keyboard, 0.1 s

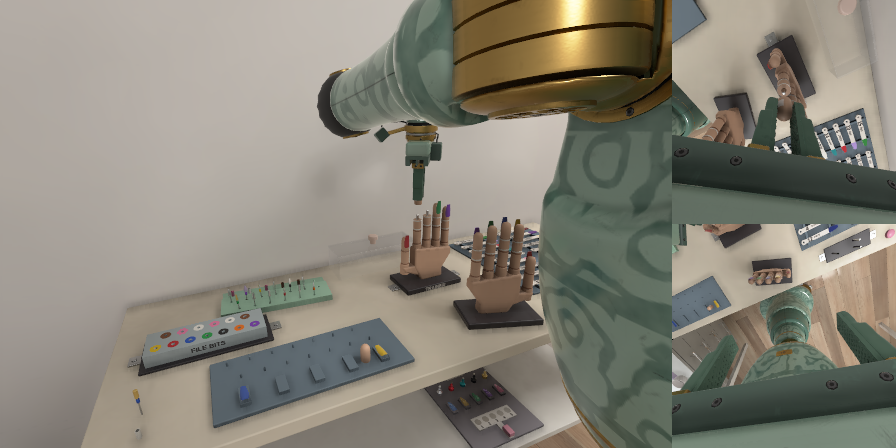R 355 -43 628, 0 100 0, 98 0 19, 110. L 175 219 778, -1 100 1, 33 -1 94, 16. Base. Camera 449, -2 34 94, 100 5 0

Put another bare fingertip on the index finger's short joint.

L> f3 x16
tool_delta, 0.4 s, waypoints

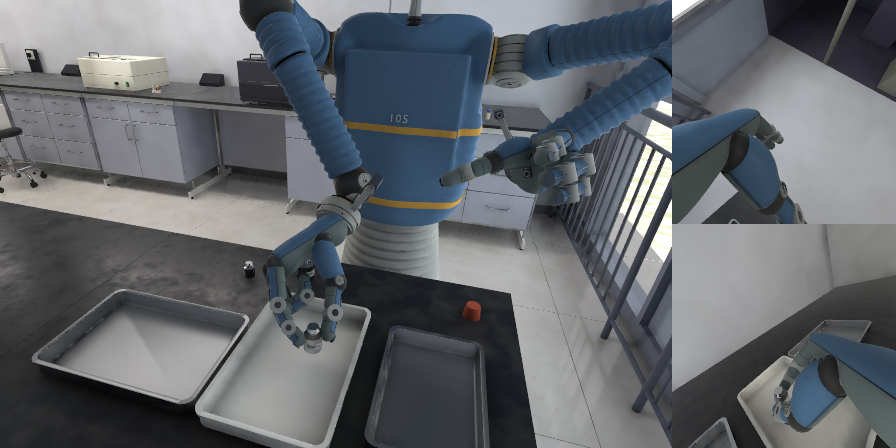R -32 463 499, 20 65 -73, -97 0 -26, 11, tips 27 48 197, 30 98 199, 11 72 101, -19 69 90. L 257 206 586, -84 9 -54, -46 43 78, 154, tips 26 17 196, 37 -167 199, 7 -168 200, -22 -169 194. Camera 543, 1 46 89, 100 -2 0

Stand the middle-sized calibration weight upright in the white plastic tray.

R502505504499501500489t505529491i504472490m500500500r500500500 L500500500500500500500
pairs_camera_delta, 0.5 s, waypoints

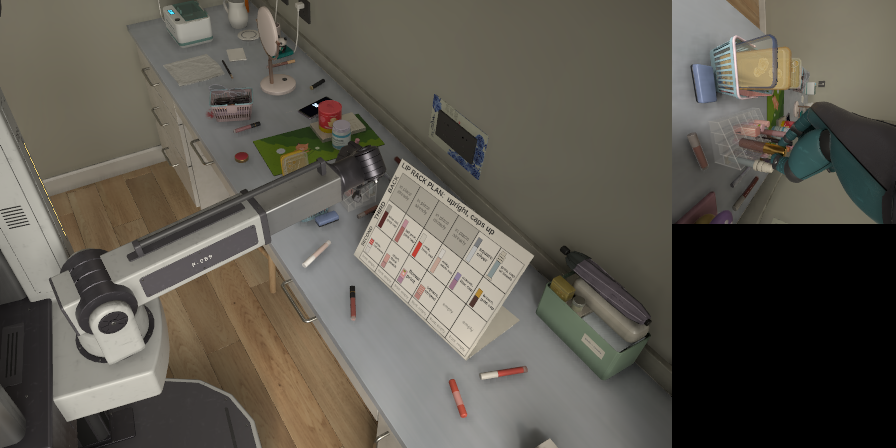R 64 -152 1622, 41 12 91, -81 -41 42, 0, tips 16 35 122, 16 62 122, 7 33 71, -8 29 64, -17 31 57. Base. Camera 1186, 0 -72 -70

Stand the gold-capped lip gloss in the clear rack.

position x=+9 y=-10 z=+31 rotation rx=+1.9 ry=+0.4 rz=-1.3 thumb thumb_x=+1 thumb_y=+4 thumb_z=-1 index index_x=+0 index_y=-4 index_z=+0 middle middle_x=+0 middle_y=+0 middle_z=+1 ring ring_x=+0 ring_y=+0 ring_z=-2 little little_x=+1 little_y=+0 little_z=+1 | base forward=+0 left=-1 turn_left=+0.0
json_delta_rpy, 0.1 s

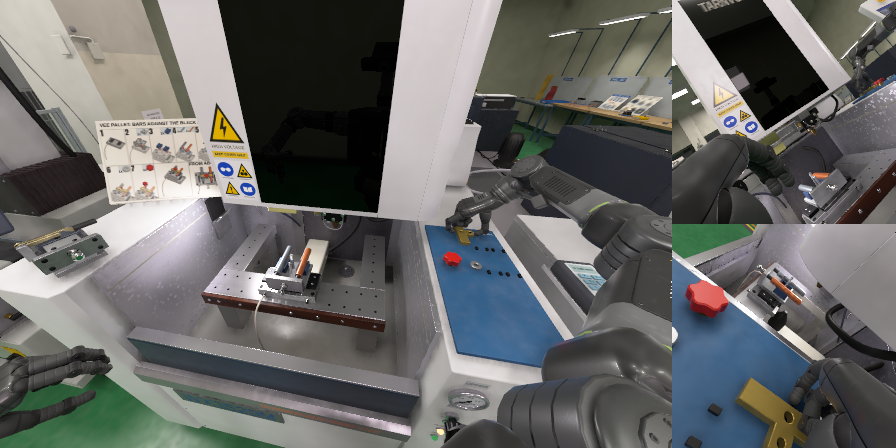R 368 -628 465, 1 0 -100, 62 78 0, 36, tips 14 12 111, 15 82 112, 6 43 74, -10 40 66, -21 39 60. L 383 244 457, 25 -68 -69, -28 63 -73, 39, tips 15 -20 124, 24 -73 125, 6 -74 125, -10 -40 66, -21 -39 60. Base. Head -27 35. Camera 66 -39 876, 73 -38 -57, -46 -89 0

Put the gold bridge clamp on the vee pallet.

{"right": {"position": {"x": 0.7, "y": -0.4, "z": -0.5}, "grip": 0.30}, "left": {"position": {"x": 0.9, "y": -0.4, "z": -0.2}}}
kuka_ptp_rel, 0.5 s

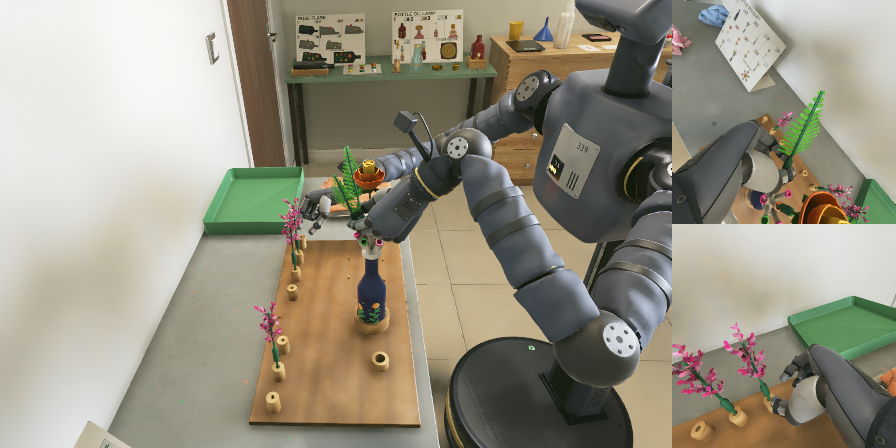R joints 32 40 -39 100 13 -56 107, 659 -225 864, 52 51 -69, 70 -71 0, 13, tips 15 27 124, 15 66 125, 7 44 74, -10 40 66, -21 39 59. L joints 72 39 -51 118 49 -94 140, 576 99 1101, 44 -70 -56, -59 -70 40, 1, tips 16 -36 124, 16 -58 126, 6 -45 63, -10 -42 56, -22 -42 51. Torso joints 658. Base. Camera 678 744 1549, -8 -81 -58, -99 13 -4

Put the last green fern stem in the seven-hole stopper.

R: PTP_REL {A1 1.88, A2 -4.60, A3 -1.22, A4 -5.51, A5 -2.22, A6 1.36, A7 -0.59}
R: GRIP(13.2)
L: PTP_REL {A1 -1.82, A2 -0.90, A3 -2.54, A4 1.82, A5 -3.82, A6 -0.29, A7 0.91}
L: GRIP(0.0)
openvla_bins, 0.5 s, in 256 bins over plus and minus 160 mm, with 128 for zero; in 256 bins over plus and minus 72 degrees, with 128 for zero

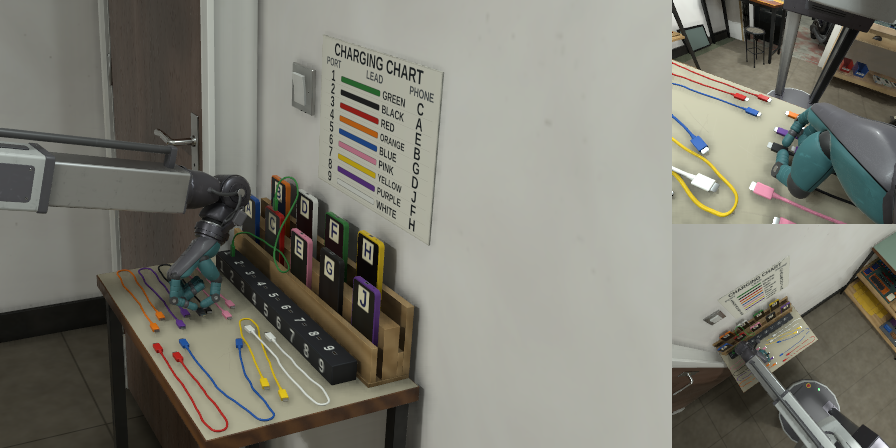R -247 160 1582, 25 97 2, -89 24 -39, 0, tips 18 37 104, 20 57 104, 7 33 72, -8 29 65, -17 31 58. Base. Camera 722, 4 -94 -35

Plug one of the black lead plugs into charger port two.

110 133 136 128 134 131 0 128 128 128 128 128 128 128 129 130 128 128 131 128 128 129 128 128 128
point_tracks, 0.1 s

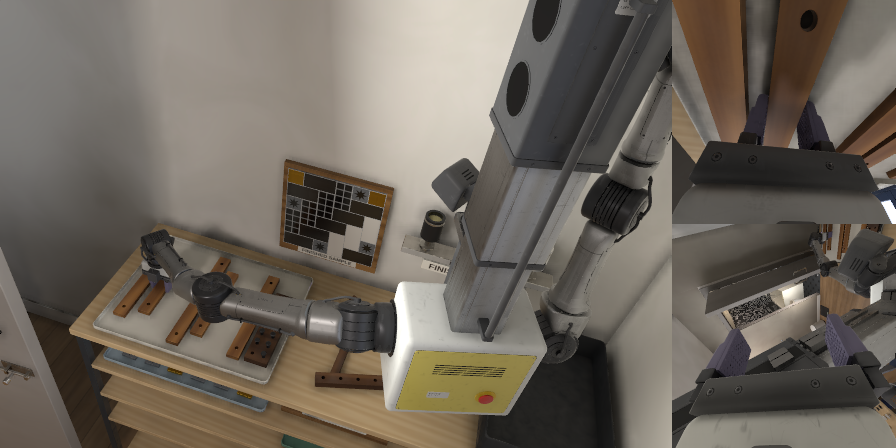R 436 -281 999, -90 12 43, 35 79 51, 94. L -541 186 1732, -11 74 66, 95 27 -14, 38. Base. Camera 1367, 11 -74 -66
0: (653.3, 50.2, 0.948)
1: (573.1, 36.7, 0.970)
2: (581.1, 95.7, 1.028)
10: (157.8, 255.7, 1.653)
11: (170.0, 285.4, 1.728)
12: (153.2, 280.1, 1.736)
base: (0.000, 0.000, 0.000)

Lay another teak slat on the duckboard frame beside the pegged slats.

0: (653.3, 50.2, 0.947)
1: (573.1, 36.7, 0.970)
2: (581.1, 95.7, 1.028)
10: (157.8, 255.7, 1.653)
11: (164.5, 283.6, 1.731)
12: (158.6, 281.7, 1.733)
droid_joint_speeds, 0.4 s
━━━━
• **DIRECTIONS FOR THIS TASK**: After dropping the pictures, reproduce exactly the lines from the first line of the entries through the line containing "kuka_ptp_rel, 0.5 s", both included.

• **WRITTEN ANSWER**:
keyboard, 0.1 s

R 355 -43 628, 0 100 0, 98 0 19, 110. L 175 219 778, -1 100 1, 33 -1 94, 16. Base. Camera 449, -2 34 94, 100 5 0

Put another bare fingertip on the index finger's short joint.

L> f3 x16
tool_delta, 0.4 s, waypoints

R -32 463 499, 20 65 -73, -97 0 -26, 11, tips 27 48 197, 30 98 199, 11 72 101, -19 69 90. L 257 206 586, -84 9 -54, -46 43 78, 154, tips 26 17 196, 37 -167 199, 7 -168 200, -22 -169 194. Camera 543, 1 46 89, 100 -2 0

Stand the middle-sized calibration weight upright in the white plastic tray.

R502505504499501500489t505529491i504472490m500500500r500500500 L500500500500500500500
pairs_camera_delta, 0.5 s, waypoints

R 64 -152 1622, 41 12 91, -81 -41 42, 0, tips 16 35 122, 16 62 122, 7 33 71, -8 29 64, -17 31 57. Base. Camera 1186, 0 -72 -70

Stand the gold-capped lip gloss in the clear rack.

position x=+9 y=-10 z=+31 rotation rx=+1.9 ry=+0.4 rz=-1.3 thumb thumb_x=+1 thumb_y=+4 thumb_z=-1 index index_x=+0 index_y=-4 index_z=+0 middle middle_x=+0 middle_y=+0 middle_z=+1 ring ring_x=+0 ring_y=+0 ring_z=-2 little little_x=+1 little_y=+0 little_z=+1 | base forward=+0 left=-1 turn_left=+0.0
json_delta_rpy, 0.1 s

R 368 -628 465, 1 0 -100, 62 78 0, 36, tips 14 12 111, 15 82 112, 6 43 74, -10 40 66, -21 39 60. L 383 244 457, 25 -68 -69, -28 63 -73, 39, tips 15 -20 124, 24 -73 125, 6 -74 125, -10 -40 66, -21 -39 60. Base. Head -27 35. Camera 66 -39 876, 73 -38 -57, -46 -89 0

Put the gold bridge clamp on the vee pallet.

{"right": {"position": {"x": 0.7, "y": -0.4, "z": -0.5}, "grip": 0.30}, "left": {"position": {"x": 0.9, "y": -0.4, "z": -0.2}}}
kuka_ptp_rel, 0.5 s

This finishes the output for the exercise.